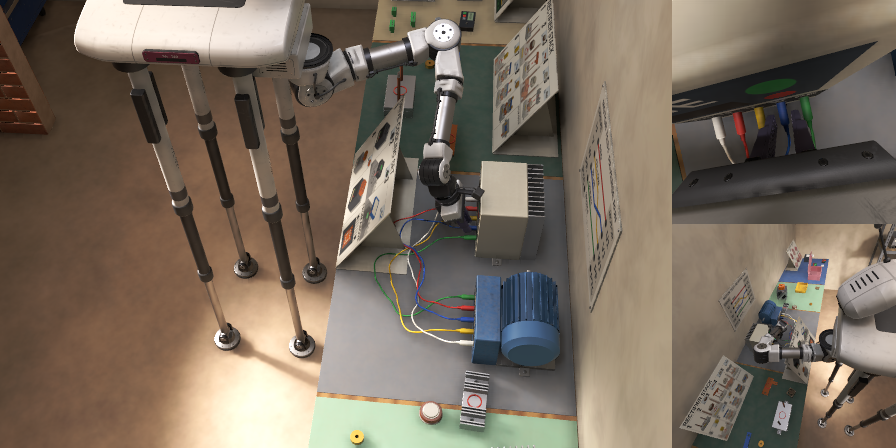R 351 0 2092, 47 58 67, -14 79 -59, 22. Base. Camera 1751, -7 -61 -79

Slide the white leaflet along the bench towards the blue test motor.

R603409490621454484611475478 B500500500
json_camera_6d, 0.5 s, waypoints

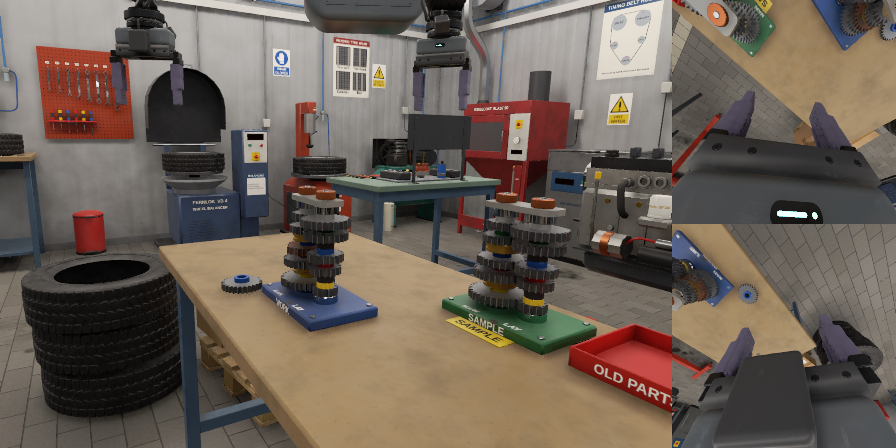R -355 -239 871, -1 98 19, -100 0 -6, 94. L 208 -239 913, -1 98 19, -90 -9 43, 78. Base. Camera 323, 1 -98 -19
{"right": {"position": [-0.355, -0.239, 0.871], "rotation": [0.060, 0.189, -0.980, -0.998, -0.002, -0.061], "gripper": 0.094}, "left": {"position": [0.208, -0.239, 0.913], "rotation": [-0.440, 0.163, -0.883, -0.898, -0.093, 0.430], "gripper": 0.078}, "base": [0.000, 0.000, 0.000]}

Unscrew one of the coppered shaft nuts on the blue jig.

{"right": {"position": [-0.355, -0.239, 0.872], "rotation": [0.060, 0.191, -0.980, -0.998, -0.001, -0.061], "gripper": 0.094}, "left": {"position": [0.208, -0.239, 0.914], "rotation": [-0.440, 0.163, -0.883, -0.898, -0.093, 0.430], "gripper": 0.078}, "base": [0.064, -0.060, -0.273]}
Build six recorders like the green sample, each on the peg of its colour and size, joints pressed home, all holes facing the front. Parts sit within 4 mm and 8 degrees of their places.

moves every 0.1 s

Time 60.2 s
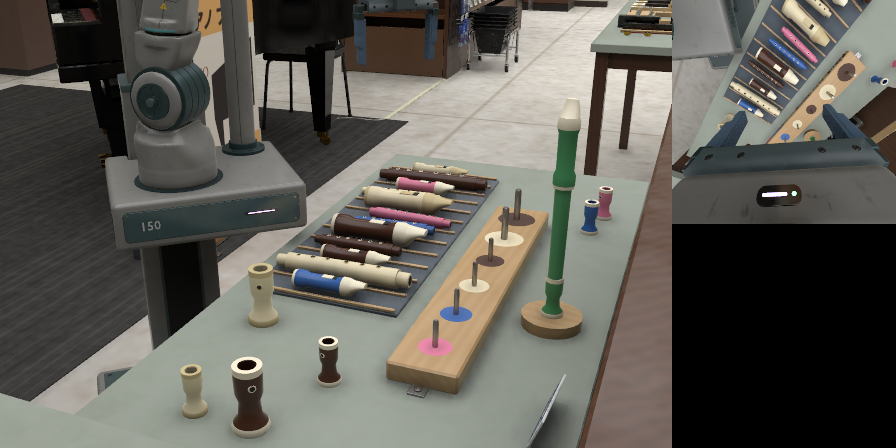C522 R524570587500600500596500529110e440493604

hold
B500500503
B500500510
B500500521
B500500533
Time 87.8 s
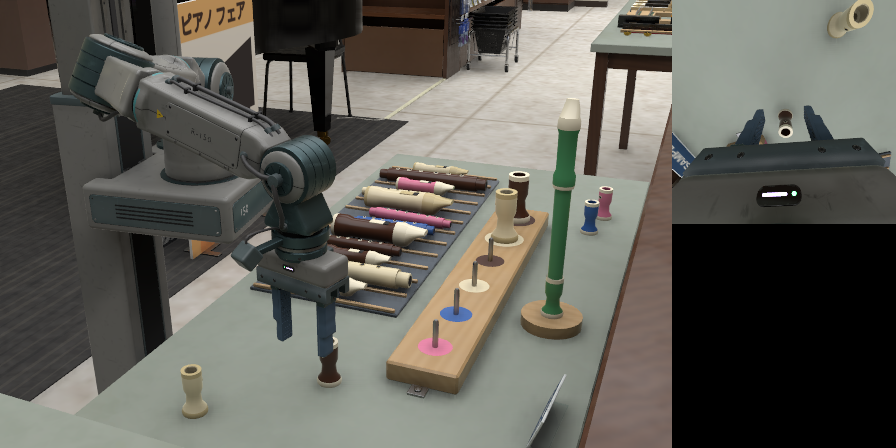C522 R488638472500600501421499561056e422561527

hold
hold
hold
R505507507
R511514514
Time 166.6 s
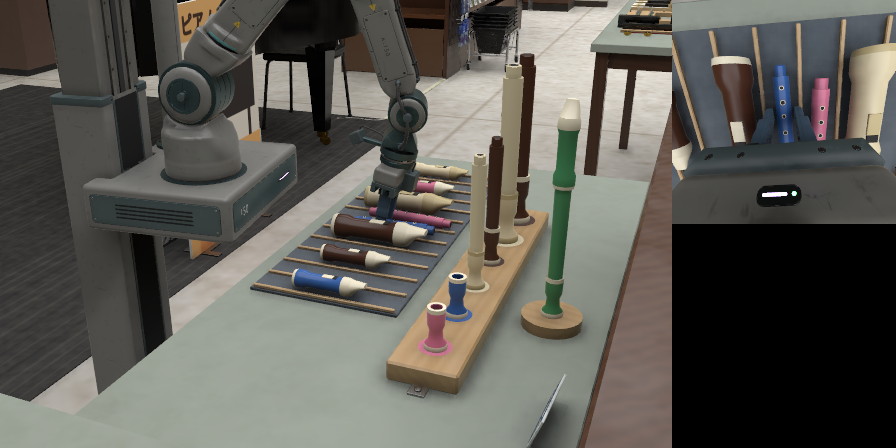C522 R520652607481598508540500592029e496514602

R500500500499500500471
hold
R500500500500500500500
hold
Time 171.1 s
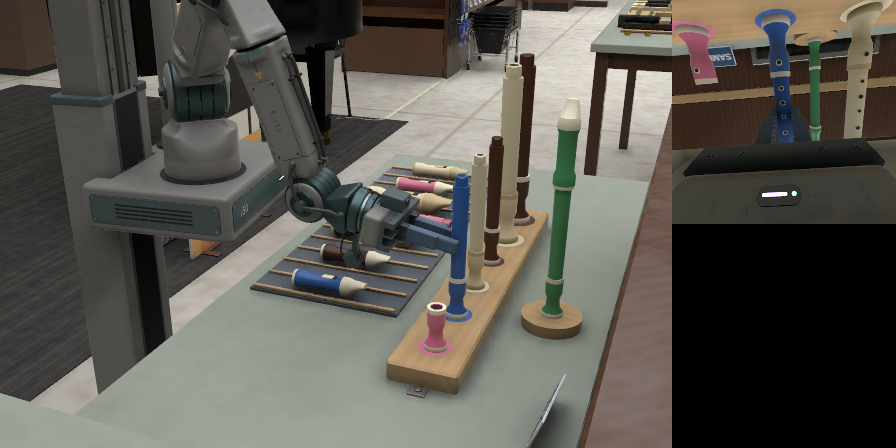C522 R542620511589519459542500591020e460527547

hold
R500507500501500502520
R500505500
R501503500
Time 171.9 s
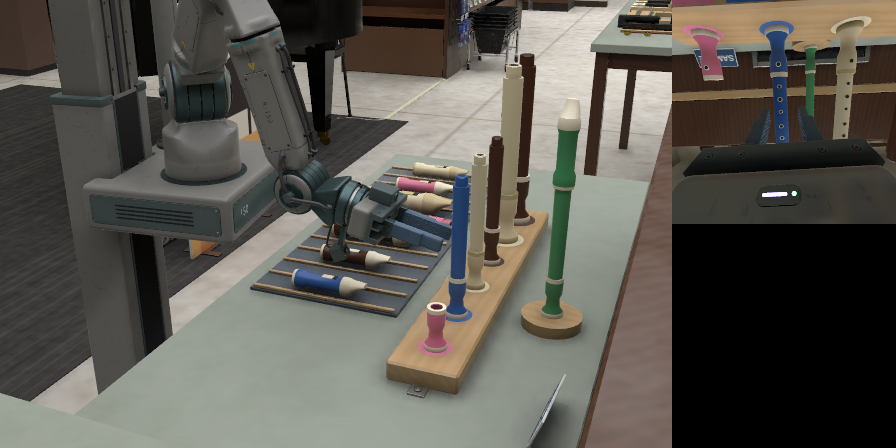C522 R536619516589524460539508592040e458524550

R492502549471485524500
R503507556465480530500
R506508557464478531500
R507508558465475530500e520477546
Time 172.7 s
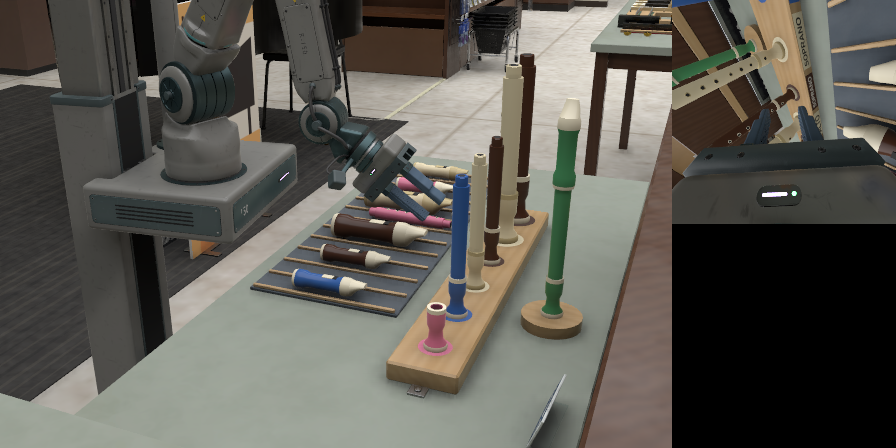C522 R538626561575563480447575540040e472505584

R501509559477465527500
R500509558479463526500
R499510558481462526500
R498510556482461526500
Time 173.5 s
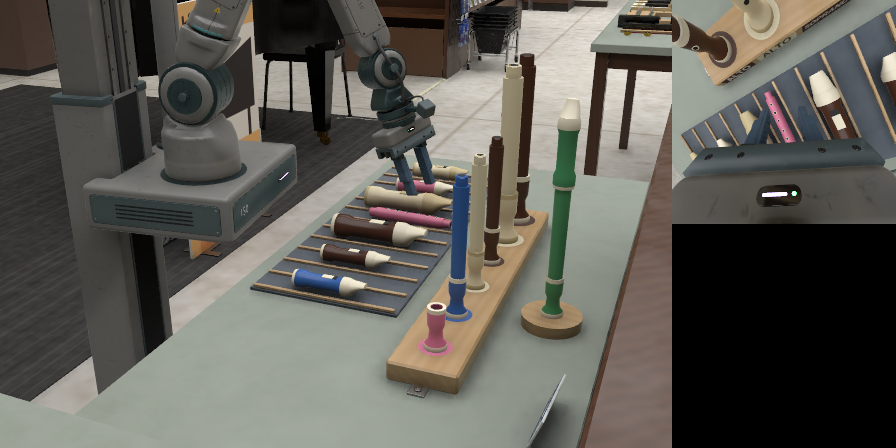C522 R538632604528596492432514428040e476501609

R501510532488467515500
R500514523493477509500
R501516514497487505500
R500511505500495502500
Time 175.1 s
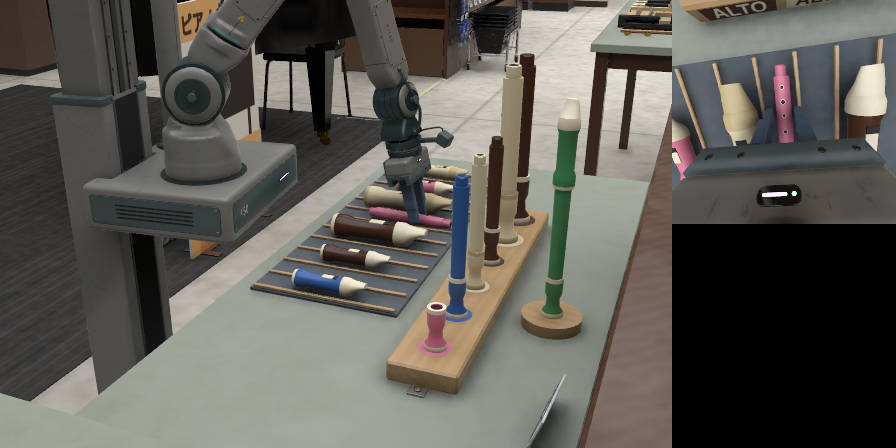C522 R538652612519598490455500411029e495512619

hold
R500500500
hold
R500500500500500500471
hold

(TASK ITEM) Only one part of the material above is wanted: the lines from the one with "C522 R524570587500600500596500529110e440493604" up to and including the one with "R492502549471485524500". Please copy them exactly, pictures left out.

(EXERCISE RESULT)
C522 R524570587500600500596500529110e440493604

hold
B500500503
B500500510
B500500521
B500500533
Time 87.8 s
C522 R488638472500600501421499561056e422561527

hold
hold
hold
R505507507
R511514514
Time 166.6 s
C522 R520652607481598508540500592029e496514602

R500500500499500500471
hold
R500500500500500500500
hold
Time 171.1 s
C522 R542620511589519459542500591020e460527547

hold
R500507500501500502520
R500505500
R501503500
Time 171.9 s
C522 R536619516589524460539508592040e458524550

R492502549471485524500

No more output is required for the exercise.